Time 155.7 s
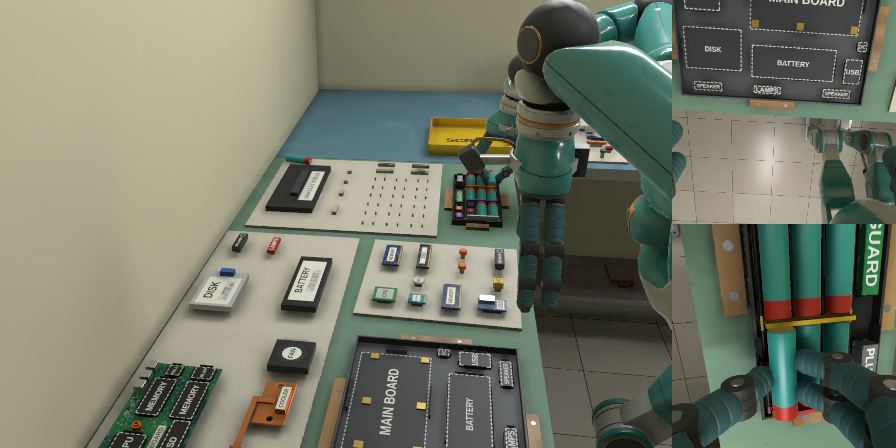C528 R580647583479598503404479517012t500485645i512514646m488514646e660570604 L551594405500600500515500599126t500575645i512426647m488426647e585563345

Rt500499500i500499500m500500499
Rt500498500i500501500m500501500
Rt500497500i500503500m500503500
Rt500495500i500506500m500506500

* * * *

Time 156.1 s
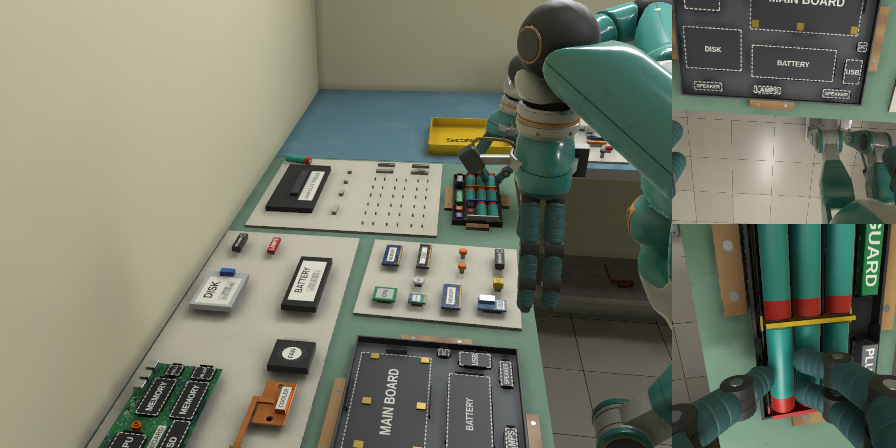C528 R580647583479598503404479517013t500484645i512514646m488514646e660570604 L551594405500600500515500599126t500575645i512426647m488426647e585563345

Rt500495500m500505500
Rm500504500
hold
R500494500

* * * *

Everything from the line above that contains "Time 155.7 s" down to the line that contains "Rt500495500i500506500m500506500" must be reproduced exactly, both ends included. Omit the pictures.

Time 155.7 s
C528 R580647583479598503404479517012t500485645i512514646m488514646e660570604 L551594405500600500515500599126t500575645i512426647m488426647e585563345

Rt500499500i500499500m500500499
Rt500498500i500501500m500501500
Rt500497500i500503500m500503500
Rt500495500i500506500m500506500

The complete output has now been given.